Know The Law & Your School’s Sexual Assault Policy

Title IX, The Clery Act, and The Violence Against Women Act (VAWA) guide how colleges have to respond to sexual assault, dating violence, and stalking on campus.

Many colleges are rewriting their policies to keep up with changes in these laws and to best help victims. If you know these laws and your school’s policies you’ll be able to pinpoint where changes need to happen. All colleges must have a Title IX Coordinator who understands these laws and works on the school’s response to sexual violence, if you know who the Coordinator is on campus then you’ll know who to go to with concerns. Not everyone on campus is a confidential person, many campus staff have to report to the school if you disclose a sexual assault.

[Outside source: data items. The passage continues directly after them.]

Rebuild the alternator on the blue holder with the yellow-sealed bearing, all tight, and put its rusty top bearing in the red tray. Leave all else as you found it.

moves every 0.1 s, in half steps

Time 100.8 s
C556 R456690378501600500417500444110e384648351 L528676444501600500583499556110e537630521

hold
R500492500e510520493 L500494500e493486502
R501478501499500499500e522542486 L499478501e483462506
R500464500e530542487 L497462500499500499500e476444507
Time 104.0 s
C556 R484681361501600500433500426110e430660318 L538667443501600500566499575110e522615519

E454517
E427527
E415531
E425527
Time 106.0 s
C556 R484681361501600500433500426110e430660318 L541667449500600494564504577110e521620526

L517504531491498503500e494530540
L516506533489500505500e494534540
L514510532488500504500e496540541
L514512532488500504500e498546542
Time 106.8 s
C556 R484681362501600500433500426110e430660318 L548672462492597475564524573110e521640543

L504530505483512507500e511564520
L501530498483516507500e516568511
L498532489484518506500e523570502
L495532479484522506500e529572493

You can ask if a person is confidential before you disclose!

Understand Your Numbers

Know how your college compares to the rest of the country. Schools are required to make their crime reports public knowledge, so it should be easy to see sexual violence on your campus by the numbers. Keep in mind that rape is the most underreported crime, so the numbers reported will not reflect the true incidence of rape on your campus, but it can give you a place to start setting goals for change.

Listen to Other Survivors and Students

The voices of survivors are vital in making change on campus. Not only do stories bring life to statistics and numbers, they help to make the problem of rape on campus real for people who may be skeptical. Stories are a powerful tool for change. It’s important to remember to be respectful when others share their stories, and always get permission before you share anyone’s personal experience in your prevention campaign.

Spread the Word

Now that you know the facts, make sure everyone else knows them too. Social media, rallies and marches, information tables, there are dozens of creative ways to raise awareness! The Tennessee Coalition to End Domestic and Sexual Violence is a great resource to support you in planning events and making change on your campus.

Step In and Speak Out

When you see something wrong- street harassment, someone at a party who is very drunk, someone yelling at or intimidating their partner- and you feel safe enough to step in do it! Make a distraction, get the vulnerable person home safely, and engage friends or other bystanders to help intervene, or call campus police. If more and more people speak out against sexual and domestic violence then perpetrators lose their license to operate.

Self-Care

Whether you are a survivor, a part of someone's support system, or volunteering/working in prevention self-care is necessary. It’s important to identify ways to take care of yourself and decompress to keep yourself from getting burned out or overwhelmed. Binge-watch your favorite show, go to a concert, paint, draw, run. Do anything that makes you feel good! Caring for yourself is as important as caring for others.